European journal of psychotraumatology | 2017

Background: Although post-traumatic stress disorder (PTSD) onset-persistence is thought to vary significantly by trauma type, most epidemiological surveys are incapable of assessing this because they evaluate lifetime PTSD only for traumas nominated by respondents as their 'worst.' Objective: To review research on associations of trauma type with PTSD in the WHO World Mental Health (WMH) surveys, a series of epidemiological surveys that obtained representative data on trauma-specific PTSD. Method: WMH Surveys in 24 countries (n = 68,894) assessed 29 lifetime traumas and evaluated PTSD twice for each respondent: once for the 'worst' lifetime trauma and separately for a randomly-selected trauma with weighting to adjust for individual differences in trauma exposures.
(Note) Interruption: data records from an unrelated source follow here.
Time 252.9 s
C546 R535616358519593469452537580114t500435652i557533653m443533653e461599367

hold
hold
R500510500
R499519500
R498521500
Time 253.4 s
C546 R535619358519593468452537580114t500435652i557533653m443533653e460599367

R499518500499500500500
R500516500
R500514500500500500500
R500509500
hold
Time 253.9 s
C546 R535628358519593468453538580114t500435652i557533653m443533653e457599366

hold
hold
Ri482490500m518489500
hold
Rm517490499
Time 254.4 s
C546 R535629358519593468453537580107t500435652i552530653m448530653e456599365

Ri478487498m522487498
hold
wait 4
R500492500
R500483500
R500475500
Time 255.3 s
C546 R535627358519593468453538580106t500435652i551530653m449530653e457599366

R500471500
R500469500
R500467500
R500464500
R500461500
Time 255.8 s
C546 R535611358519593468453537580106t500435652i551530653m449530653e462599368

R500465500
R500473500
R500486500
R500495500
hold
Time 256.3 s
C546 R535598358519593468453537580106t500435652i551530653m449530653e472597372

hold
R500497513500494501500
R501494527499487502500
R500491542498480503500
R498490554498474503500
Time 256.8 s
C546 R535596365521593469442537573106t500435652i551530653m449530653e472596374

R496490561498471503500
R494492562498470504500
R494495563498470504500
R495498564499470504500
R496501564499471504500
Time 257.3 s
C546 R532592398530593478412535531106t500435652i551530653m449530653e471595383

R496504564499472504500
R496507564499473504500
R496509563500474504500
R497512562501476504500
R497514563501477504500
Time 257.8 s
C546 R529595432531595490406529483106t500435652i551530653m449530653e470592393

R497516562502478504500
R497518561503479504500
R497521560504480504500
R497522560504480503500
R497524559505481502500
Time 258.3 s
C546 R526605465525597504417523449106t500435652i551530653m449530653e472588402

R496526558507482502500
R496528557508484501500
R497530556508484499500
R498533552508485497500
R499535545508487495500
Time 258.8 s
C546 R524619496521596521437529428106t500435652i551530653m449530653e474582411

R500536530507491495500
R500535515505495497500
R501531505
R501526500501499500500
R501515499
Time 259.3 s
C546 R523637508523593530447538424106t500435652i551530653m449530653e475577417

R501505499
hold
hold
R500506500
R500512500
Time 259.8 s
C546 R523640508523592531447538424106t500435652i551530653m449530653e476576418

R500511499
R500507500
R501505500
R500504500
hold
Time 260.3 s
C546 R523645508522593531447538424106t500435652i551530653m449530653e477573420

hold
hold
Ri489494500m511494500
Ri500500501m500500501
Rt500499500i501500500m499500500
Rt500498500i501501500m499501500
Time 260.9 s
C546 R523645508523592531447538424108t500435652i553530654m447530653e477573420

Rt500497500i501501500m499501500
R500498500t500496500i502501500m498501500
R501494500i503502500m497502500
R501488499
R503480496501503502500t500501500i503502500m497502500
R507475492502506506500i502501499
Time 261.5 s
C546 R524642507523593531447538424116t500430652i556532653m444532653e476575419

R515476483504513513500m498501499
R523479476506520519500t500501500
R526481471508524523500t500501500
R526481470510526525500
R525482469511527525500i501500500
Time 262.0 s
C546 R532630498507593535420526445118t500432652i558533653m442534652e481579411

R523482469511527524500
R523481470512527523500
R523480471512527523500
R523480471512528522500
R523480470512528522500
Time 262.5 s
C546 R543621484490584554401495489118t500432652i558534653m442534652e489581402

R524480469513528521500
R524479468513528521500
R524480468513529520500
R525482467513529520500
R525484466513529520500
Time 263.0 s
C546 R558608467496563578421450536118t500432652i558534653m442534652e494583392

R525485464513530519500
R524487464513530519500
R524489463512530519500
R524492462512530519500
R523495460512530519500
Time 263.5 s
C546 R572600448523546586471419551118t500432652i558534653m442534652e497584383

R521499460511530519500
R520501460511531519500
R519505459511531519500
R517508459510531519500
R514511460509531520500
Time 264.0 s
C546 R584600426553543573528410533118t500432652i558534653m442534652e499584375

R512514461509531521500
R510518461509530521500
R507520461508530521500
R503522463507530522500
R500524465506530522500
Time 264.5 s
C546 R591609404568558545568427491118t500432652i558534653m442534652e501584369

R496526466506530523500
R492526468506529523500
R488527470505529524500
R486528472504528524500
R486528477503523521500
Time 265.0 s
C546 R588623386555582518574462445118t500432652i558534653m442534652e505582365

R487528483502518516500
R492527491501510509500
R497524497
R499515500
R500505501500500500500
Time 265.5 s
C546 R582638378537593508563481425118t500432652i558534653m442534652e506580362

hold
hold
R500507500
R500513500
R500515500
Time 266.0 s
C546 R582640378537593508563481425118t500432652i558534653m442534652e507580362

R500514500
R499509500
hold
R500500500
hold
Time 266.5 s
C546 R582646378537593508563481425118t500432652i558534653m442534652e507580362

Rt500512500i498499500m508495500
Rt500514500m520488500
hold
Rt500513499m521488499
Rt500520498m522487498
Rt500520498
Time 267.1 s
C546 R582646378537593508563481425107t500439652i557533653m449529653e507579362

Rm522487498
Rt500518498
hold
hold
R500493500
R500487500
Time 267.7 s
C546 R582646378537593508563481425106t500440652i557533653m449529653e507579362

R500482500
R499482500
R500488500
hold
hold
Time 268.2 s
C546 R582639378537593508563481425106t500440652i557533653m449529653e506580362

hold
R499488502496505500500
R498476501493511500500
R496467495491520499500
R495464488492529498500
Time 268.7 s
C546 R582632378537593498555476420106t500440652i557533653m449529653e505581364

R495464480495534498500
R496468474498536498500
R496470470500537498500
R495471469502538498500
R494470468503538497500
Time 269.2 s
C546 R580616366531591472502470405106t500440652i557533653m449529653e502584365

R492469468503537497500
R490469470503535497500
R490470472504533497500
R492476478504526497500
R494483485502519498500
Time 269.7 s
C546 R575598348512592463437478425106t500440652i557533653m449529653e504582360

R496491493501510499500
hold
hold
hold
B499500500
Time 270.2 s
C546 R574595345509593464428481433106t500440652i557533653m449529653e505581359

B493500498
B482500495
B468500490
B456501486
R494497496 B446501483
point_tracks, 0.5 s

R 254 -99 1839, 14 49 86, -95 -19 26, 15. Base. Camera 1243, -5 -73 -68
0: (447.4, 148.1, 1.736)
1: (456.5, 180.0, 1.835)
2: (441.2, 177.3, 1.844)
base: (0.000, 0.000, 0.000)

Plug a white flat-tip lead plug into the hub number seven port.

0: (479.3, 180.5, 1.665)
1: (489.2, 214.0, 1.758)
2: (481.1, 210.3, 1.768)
PTSD onset-persistence was evaluated with the WHO Composite International Diagnostic Interview. Results: In total, 70.4% of respondents experienced lifetime traumas, with exposure averaging 3.2 traumas per capita. Substantial between-trauma differences were found in PTSD onset but less in persistence. Traumas involving interpersonal violence had highest risk. Burden of PTSD, determined by multiplying trauma prevalence by trauma-specific PTSD risk and persistence, was 77.7 person-years/100 respondents. The trauma types with highest proportions of this burden were rape (13.1%), other sexual assault (15.1%), being stalked (9.8%), and unexpected death of a loved one (11.6%). The first three of these four represent relatively uncommon traumas with high PTSD risk and the last a very common trauma with low PTSD risk. The broad category of intimate partner sexual violence accounted for nearly 42.7% of all person-years with PTSD. Prior trauma history predicted both future trauma exposure and future PTSD risk. Conclusions: Trauma exposure is common throughout the world, unequally distributed, and differential across trauma types with respect to PTSD risk. Although a substantial minority of PTSD cases remits within months after onset, mean symptom duration is considerably longer than previously recognized.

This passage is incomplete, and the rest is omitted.